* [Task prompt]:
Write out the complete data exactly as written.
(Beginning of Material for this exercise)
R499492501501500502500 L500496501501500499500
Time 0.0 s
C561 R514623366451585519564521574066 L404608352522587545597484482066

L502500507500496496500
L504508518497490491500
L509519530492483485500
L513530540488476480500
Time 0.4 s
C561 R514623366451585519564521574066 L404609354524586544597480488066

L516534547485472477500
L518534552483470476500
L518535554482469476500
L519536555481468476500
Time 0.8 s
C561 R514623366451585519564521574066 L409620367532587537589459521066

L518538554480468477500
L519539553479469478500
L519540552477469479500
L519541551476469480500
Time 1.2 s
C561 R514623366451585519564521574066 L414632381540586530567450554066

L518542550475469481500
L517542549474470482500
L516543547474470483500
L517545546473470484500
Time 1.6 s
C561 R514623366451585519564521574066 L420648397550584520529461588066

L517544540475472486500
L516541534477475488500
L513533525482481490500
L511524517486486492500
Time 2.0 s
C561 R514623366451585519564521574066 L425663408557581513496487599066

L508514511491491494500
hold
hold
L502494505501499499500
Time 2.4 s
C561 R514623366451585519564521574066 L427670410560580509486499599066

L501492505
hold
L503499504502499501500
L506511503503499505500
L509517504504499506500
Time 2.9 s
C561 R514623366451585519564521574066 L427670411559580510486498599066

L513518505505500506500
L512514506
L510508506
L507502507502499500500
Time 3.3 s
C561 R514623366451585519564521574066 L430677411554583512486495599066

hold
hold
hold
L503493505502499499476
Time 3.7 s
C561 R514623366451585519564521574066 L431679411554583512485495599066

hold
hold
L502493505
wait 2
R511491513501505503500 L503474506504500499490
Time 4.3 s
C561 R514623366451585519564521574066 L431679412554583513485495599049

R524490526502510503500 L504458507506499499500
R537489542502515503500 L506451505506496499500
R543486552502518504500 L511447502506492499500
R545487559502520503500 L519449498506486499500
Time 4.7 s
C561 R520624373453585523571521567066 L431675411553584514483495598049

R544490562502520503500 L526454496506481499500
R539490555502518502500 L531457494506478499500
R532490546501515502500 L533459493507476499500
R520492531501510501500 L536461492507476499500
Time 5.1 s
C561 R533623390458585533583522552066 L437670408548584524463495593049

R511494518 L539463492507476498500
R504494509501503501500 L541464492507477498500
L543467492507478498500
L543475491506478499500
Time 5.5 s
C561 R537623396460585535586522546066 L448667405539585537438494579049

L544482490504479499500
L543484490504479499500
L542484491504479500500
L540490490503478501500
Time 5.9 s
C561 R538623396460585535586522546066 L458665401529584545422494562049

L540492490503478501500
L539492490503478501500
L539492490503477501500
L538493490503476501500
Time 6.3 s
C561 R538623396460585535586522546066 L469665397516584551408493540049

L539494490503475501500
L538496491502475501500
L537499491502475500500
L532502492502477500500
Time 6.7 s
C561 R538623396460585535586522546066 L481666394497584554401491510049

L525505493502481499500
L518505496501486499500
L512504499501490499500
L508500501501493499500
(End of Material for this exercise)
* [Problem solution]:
R499492501501500502500 L500496501501500499500
Time 0.0 s
C561 R514623366451585519564521574066 L404608352522587545597484482066

L502500507500496496500
L504508518497490491500
L509519530492483485500
L513530540488476480500
Time 0.4 s
C561 R514623366451585519564521574066 L404609354524586544597480488066

L516534547485472477500
L518534552483470476500
L518535554482469476500
L519536555481468476500
Time 0.8 s
C561 R514623366451585519564521574066 L409620367532587537589459521066

L518538554480468477500
L519539553479469478500
L519540552477469479500
L519541551476469480500
Time 1.2 s
C561 R514623366451585519564521574066 L414632381540586530567450554066

L518542550475469481500
L517542549474470482500
L516543547474470483500
L517545546473470484500
Time 1.6 s
C561 R514623366451585519564521574066 L420648397550584520529461588066

L517544540475472486500
L516541534477475488500
L513533525482481490500
L511524517486486492500
Time 2.0 s
C561 R514623366451585519564521574066 L425663408557581513496487599066

L508514511491491494500
hold
hold
L502494505501499499500
Time 2.4 s
C561 R514623366451585519564521574066 L427670410560580509486499599066

L501492505
hold
L503499504502499501500
L506511503503499505500
L509517504504499506500
Time 2.9 s
C561 R514623366451585519564521574066 L427670411559580510486498599066

L513518505505500506500
L512514506
L510508506
L507502507502499500500
Time 3.3 s
C561 R514623366451585519564521574066 L430677411554583512486495599066

hold
hold
hold
L503493505502499499476
Time 3.7 s
C561 R514623366451585519564521574066 L431679411554583512485495599066

hold
hold
L502493505
wait 2
R511491513501505503500 L503474506504500499490
Time 4.3 s
C561 R514623366451585519564521574066 L431679412554583513485495599049

R524490526502510503500 L504458507506499499500
R537489542502515503500 L506451505506496499500
R543486552502518504500 L511447502506492499500
R545487559502520503500 L519449498506486499500
Time 4.7 s
C561 R520624373453585523571521567066 L431675411553584514483495598049

R544490562502520503500 L526454496506481499500
R539490555502518502500 L531457494506478499500
R532490546501515502500 L533459493507476499500
R520492531501510501500 L536461492507476499500
Time 5.1 s
C561 R533623390458585533583522552066 L437670408548584524463495593049

R511494518 L539463492507476498500
R504494509501503501500 L541464492507477498500
L543467492507478498500
L543475491506478499500
Time 5.5 s
C561 R537623396460585535586522546066 L448667405539585537438494579049

L544482490504479499500
L543484490504479499500
L542484491504479500500
L540490490503478501500
Time 5.9 s
C561 R538623396460585535586522546066 L458665401529584545422494562049

L540492490503478501500
L539492490503478501500
L539492490503477501500
L538493490503476501500
Time 6.3 s
C561 R538623396460585535586522546066 L469665397516584551408493540049

L539494490503475501500
L538496491502475501500
L537499491502475500500
L532502492502477500500
Time 6.7 s
C561 R538623396460585535586522546066 L481666394497584554401491510049

L525505493502481499500
L518505496501486499500
L512504499501490499500
L508500501501493499500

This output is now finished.